I found out, that when I connect by debugger to the application, and starting to debug,
the connection to terracotta server is lost (?) and in the terracotta server logs next messages are appeared:
2012-03-30 13:45:06,758 [L2_L1:TCComm Main Selector Thread_R (listen
0.0.0.0:9510)] WARN com.tc.net.protocol.transport.ConnectionHealthChecker Impl. DSO Server
– 127.0.0.1:55112 might be in Long GC. GC count since last ping reply : 1 2012-03-30 13:45:27,761 [L2_L1:TCComm Main Selector Thread_R
(listen 0.0.0.0:9510)] WARN
com.tc.net.protocol.transport.ConnectionHealthChecker Impl. DSO Server
– 127.0.0.1:55112 might be in Long GC. GC count since last ping reply : 1 2012-03-30 13:45:31,761 [L2_L1:TCComm Main Selector Thread_R
(listen 0.0.0.0:9510)] WARN
com.tc.net.protocol.transport.ConnectionHealthChecker Impl. DSO Server
– 127.0.0.1:55112 might be in Long GC. GC count since last ping reply : 2
…
2012-03-30 13:46:37,768 [L2_L1:TCComm Main Selector Thread_R (listen
0.0.0.0:9510)] ERROR com.tc.net.protocol.transport.ConnectionHealthChecke rImpl.
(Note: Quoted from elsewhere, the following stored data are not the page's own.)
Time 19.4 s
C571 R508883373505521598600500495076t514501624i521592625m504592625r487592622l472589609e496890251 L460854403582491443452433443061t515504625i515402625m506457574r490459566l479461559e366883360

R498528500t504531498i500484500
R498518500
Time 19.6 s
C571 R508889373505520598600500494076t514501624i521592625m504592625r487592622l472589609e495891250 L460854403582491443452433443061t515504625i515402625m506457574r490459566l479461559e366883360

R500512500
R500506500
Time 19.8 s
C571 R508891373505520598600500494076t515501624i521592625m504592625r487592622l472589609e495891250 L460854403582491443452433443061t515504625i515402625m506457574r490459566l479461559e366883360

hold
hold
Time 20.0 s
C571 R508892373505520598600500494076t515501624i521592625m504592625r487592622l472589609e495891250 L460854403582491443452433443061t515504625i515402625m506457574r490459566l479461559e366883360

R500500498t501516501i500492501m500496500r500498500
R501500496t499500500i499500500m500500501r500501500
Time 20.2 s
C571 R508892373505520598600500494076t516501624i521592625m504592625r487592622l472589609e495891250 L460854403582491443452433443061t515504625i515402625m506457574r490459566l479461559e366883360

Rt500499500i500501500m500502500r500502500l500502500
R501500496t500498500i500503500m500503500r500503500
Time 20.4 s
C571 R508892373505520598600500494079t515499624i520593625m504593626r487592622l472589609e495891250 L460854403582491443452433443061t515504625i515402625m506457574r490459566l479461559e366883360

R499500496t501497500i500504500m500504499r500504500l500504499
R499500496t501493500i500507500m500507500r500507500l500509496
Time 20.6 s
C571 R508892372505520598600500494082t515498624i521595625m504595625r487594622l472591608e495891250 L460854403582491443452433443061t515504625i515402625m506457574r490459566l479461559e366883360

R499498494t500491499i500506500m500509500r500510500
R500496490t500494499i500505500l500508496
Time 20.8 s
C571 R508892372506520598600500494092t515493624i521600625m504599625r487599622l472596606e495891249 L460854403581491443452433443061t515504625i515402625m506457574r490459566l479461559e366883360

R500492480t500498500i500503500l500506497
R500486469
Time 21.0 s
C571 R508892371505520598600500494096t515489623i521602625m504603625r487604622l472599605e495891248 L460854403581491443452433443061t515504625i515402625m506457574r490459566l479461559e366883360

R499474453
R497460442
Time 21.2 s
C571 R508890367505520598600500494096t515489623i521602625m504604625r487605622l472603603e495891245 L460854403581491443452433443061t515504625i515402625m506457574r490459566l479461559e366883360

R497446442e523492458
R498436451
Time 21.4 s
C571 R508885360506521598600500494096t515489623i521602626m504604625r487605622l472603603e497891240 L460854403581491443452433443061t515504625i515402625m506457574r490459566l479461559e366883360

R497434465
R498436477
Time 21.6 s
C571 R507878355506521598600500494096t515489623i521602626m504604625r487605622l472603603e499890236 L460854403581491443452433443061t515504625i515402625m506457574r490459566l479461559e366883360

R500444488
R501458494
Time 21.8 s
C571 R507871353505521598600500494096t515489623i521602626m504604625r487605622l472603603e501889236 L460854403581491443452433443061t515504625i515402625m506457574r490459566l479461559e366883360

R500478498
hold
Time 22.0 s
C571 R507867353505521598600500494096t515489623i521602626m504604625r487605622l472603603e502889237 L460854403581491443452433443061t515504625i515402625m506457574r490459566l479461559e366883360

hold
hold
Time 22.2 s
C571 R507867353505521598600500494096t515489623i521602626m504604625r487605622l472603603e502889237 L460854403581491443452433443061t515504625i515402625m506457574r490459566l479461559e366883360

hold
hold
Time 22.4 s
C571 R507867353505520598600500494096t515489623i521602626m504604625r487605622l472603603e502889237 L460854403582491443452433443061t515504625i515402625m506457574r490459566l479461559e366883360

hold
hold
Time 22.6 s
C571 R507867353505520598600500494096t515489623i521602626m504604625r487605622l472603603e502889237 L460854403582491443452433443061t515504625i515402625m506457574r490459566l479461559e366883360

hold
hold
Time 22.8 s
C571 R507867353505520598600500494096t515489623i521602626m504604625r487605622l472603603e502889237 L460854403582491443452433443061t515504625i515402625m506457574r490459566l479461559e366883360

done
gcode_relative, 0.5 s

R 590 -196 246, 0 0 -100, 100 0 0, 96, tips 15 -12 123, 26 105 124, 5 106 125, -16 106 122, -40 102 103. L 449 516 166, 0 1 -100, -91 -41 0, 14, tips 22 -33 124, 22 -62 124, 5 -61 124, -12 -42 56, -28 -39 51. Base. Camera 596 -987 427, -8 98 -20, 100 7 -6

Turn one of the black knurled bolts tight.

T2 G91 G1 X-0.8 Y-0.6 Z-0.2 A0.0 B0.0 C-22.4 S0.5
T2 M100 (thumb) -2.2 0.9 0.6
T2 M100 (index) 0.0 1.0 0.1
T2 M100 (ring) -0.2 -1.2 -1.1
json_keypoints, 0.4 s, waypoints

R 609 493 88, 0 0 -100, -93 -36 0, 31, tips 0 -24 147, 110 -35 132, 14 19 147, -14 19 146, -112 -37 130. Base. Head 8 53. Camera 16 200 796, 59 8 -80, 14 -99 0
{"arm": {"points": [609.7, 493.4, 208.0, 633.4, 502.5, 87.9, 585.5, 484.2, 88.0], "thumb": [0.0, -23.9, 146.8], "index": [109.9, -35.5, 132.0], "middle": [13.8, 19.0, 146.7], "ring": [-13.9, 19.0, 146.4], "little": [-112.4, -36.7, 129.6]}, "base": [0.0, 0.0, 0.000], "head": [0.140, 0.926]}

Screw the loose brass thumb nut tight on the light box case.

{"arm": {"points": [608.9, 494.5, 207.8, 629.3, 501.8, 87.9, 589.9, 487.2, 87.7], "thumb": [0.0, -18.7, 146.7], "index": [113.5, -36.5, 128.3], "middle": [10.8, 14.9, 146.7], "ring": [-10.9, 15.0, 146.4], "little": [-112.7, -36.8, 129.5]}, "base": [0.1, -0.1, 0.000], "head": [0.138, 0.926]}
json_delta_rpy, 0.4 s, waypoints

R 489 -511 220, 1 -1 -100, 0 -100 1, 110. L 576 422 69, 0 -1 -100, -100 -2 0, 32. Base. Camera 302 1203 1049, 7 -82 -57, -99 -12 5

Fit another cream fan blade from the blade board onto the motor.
DSO Server
– 127.0.0.1:55112 might be in Long GC. GC count since last ping reply : 10. But its too long. No more retries 2012-03-30 13:46:38,768
[HealthChecker] INFO
com.tc.net.protocol.transport.ConnectionHealthCheckerImpl. DSO Server
– 127.0.0.1:55112 is DEAD 2012-03-30 13:46:38,768 [HealthChecker] ERROR com.tc.net.protocol.transport.ConnectionHealthCheckerImpl: DSO
Server – Declared connection dead
ConnectionID(1.0b1994ac80f14b7191080bdc3f38582a) idle time 45317ms
2012-03-30 13:46:38,768 [L2_L1:TCWorkerComm # 0_R] WARN
com.tc.net.protocol.transport.ServerMessageTransport –
ConnectionID(1.0b1994ac80f14b71 91080bdc3f38582a): CLOSE EVENT :
com.tc.net.core.TCConnectionJDK14@5158277: connected: false, closed:
true local=127.0.0.1:9510 remote=127.0.0 .1:55112 connect=[Fri Mar 30
13:34:22 BST 2012] idle=2001ms [207584 read, 229735 write]. STATUS :
DISCONNECTED
…
2012-03-30 13:46:38,799 [L2_L1:TCWorkerComm # 0_R] INFO
com.tc.objectserver.persistence.sleepycat.SleepycatPersistor – Deleted
client state fo r ChannelID=[1] 2012-03-30 13:46:38,801
[WorkerThread(channel_life_cycle_stage, 0)] INFO
com.tc.objectserver.handler.ChannelLifeCycleHandler – : Received tran
sport disconnect. Shutting down client ClientID[1] 2012-03-30
13:46:38,801 [WorkerThread(channel_life_cycle_stage, 0)] INFO
com.tc.objectserver.persistence.impl.TransactionStoreImpl – shutdownC
lient() : Removing txns from DB : 0
After this is happened, any operation with cache, like getWithLoader just doesn’t answer, until terracotta server won’t be restarted again.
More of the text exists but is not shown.